If you want the fastest way to see the product behavior in practice, use the focused public demo repository for a deterministic AI-assisted coding workflow: https://github.com/shadowthreads/shadowthreads-demo-coding-workflow

That demo shows AI coding workflow state, revision lineage, execution replay, and replay verification in one place.

Deployment model

Shadow Threads is currently designed for trusted local or controlled self-hosted environments.

The current server exposes workflow APIs intended for local development and controlled infrastructure, and it does not yet provide production-grade authentication, authorization, or hardened network defaults.

Shadow Threads should not be exposed to the public Internet as-is.

If deploying beyond localhost, operators must add authentication and authorization, restrict network access, tighten CORS policies, secure PostgreSQL and Redis, and manage secrets outside development defaults.

Security considerations

Shadow Threads records workflow state, artifacts, and execution boundaries for AI workflows.

Depending on the workflow, this may include prompts, intermediate tool outputs, or other runtime data.

Users deploying Shadow Threads should treat the backend and database as sensitive infrastructure and apply appropriate security practices, including authentication, network isolation, and secure database configuration.

Shadow Threads is currently intended for self-hosted use in controlled environments.

Quickstart

Prerequisites

  • Node.js 20+ recommended (server/package.json requires >=18)
  • Python 3.10+
  • Docker

Start local infrastructure

From the repository root:

docker compose up -d postgres redis

Build and start the server (run from server/)

cd server
npm ci
npm run prisma:generate
npm run prisma:migrate
npm run build
npm run start

Default local address:

http://localhost:3001

The Python SDK also respects SHADOW_SERVER if you want to point to a different base URL.

Install the Python SDK

From the repository root:

pip install -e python-sdk

Run the minimal example

Save the example below as first_run.py and run:

python first_run.py

A successful run prints True from replay.verified.
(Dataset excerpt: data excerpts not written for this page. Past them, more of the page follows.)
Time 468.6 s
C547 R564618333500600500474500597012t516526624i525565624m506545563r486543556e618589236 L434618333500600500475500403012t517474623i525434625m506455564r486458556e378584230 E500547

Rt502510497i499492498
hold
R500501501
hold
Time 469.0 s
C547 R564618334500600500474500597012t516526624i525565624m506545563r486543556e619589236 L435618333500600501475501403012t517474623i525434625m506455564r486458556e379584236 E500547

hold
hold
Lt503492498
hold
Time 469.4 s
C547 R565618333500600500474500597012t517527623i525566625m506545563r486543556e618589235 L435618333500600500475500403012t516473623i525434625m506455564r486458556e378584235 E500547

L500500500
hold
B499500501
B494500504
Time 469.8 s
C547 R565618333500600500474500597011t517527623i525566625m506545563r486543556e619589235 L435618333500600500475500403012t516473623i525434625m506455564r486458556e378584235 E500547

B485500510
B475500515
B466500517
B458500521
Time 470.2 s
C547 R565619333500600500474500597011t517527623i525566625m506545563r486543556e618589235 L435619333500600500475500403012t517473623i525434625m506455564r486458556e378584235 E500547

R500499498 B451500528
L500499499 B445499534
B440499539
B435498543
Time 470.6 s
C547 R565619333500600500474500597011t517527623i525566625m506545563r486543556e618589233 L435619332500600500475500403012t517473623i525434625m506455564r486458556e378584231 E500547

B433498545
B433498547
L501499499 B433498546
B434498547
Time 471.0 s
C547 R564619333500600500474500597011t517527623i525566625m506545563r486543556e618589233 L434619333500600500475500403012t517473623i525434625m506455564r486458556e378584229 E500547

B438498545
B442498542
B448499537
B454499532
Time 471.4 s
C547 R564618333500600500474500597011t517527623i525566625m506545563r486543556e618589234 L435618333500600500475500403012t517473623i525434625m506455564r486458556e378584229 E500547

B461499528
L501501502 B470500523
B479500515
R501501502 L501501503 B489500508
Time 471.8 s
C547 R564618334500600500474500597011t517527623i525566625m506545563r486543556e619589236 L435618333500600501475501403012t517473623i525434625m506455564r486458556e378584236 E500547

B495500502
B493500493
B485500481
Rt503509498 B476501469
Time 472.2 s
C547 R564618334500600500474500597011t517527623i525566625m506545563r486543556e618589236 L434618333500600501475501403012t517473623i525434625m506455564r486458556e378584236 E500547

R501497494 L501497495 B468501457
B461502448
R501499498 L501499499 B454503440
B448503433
If you also print IDs and hashes, you should see a 64-character artifact hash, a 64-character revision hash, a UUID execution ID, and a 64-character result hash.

Ultra minimal Python example

The example below records a minimal workflow state, creates a revision, records one execution, and verifies it.

from hashlib import sha256
from shadowthreads import ArtifactReference, RevisionMetadata, ShadowClient

package_id = "readme-first-run"
prompt_hash = sha256(b"Summarize the current workflow state.").hexdigest()
started_at = "2026-03-12T09:00:00+00:00"
finished_at = "2026-03-12T09:00:01+00:00"

with ShadowClient(base_url="http://localhost:3001") as client:
    artifact = client.capture_artifact(
        schema="artifact.task.state.v1",
        package_id=package_id,
        payload={"task": "example", "state": "ready"},
    )

    ref = ArtifactReference(bundle_hash=artifact.bundle_hash, role="primary_state")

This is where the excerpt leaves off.